A resource is defined by a static resource type inside a plugin. The resource type defines the capabilities of a resource via facets (metrics, operations, ...).

This obviously has its drawbacks:

RHQ assumes in many places that an agent is managing the resource, neglecting the fact that resources could also be created via the REST-api without any agent.
While in the model, there is no real way of expressing a host with many virtual guests that are in fact also platforms. The host + the guests can all appear in the forrest, but there is no way to express that if the host goes down, all guests also go down.
The hierarchical model does not allow to specify things that logically belong together, but which may have different parents.
Take the example of an application that consist of a load balancer, three application servers and a database.
In this example the database is also shared with another application.
Resources are relatively static. The developer needs to know at development time which metrics or operations a resource will have. This does not allow to just import an arbitrary MBean or SNMP-entity as the names and numbers of properties are not known at plugin design time.

A strong trait of the current model is the existence of metadata, that allows to describe a resource and its properties by textual descriptions, but also with e.g. units, default values or lists of allowed values.
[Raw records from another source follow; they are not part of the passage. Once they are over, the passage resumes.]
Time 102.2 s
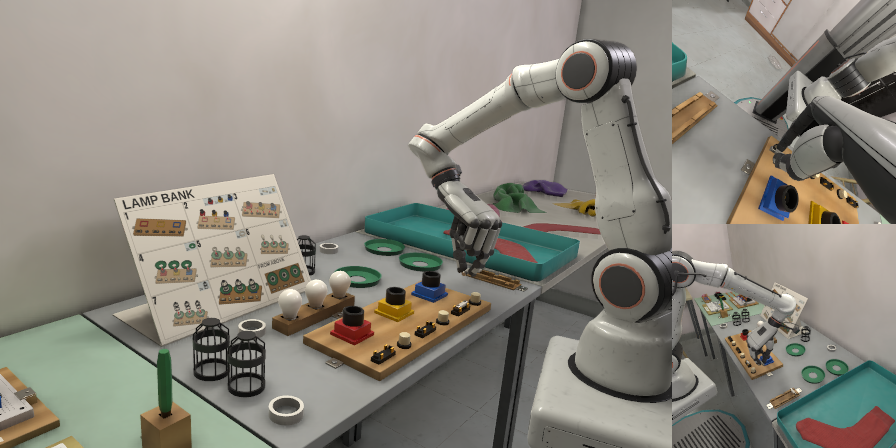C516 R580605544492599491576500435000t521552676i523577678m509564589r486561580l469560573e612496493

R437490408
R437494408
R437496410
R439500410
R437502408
Requirements for a future model would be:

allow to provide metadata for resource and
allow to express parent child relations as today
allow to group (similar) resources together as today
allow to group resources together into applications. Note that this is different from what we see today as a mixed group, as there are dependencies e.g. in the are of availability, where the application can still be available if one application server fails. The resource model must allow to show those dependencies
allow to statically define resource types with metadata
allow to define resource (types) on the fly from an editor or by querying e.g. an mbean server
provide out of the box support for multiple tenants. Tenants can be completely different users / customers, but could also be different organizational units

The above basically consits of two larger areas:

defining a resource
defining relationships between resources

The next question is what properties does a resource have to have. And so often we can not know the answer in advance. Most probably those attributes should be present:

(technical) unique identifier(s) like a uuid - with a namespace (e.g. "{rhq}dead-beef" or {fabric8:c0de-cafe}. This allows to interact with other systems and to link a resource in RHQ with the resource in the other system
display name
human readable description
owner / tenant: This is to limit access to resources by users of a tenant.
list of key-value pairs, that provide additional properties
resource url that specifies how to reach the resource to operate on it. We need to define custom schemas like dmr:// if they do not yet exist.
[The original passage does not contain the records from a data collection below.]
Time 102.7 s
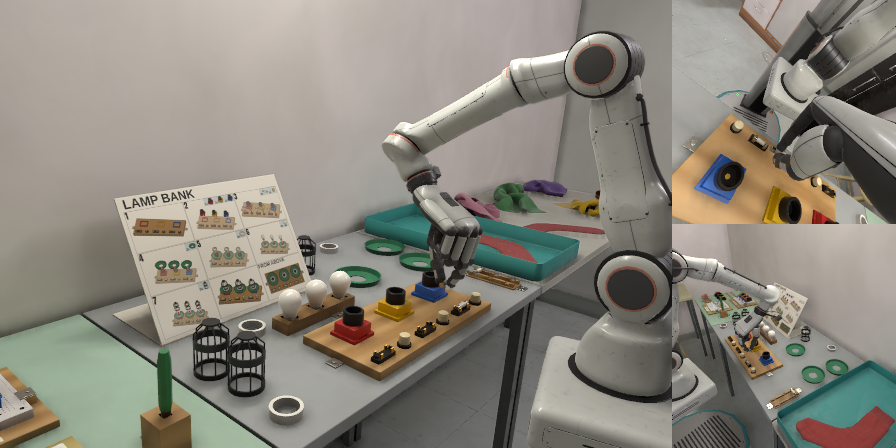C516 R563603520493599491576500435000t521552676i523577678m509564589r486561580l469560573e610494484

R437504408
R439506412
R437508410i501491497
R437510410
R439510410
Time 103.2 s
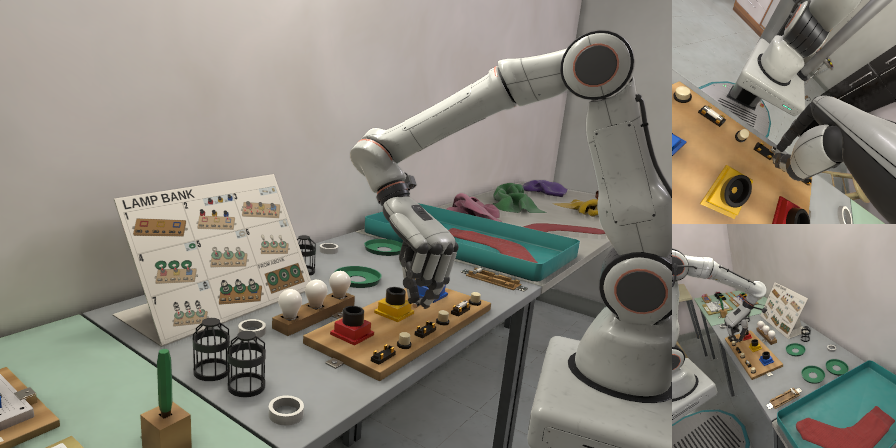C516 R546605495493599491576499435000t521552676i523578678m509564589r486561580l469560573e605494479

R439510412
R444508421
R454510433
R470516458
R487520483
Relationships between resources

Relationships in the model can be seen as a graph with the resources being nodes and links pointing to the other resource. Links will get names or tags identifying the relationship to the other resource. Take the following image as an example:

Here we have an application that consists of 4 components. We have links denoting the application (is "application" itself a resource?) with relationships "talks to". Then there are "runs on" relations as well as "includes". Depending on what is needed, we need to filter on the tags/names of the links.

There are already some relations depicted above. Another one could be "starts before" to indicate that the DB must be up before starting the application servers.
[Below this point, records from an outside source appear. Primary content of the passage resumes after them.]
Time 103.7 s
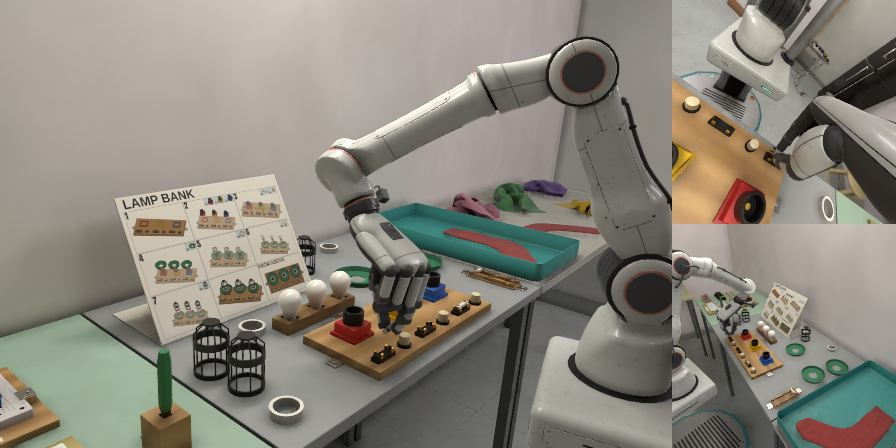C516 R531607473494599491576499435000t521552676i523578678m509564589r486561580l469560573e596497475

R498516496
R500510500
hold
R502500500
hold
It must be possible to insert new resources in the graph. E.g in above drawing it must be possible to insert a third application server or a apache httpd in between load balancer and the application servers.

While discovery should find out as much as possible for those relations, we need to provide a manual way of manipulating the links.

Relationship of the resource / inventory model to other management systems

RHQ.next will not (always) live alone, but users may have other systems deployed like Fabric8, Red Hat Satellite, manageIq or others. In such a scenario, there may be a need to query the other system to gather data of a resource or to ask the other system to provision new data onto the resource.

As stated above, we need a way to identify the resource in the other system and mark it as "the same". We probably also need an indicator which system "owns" the resource and if multiple systems have data, an idea what data we can get from where.

With this information at hand, it will then be possible to e.g. tell Satellite to deploy a new rpm on what is known as "Plattform A" inside RHQ and then to tell Fabric8 to deploy an additional web application onto the EAP6 resource.

Model elements

What model elements do we need? Above we have identified the Resource and the Application.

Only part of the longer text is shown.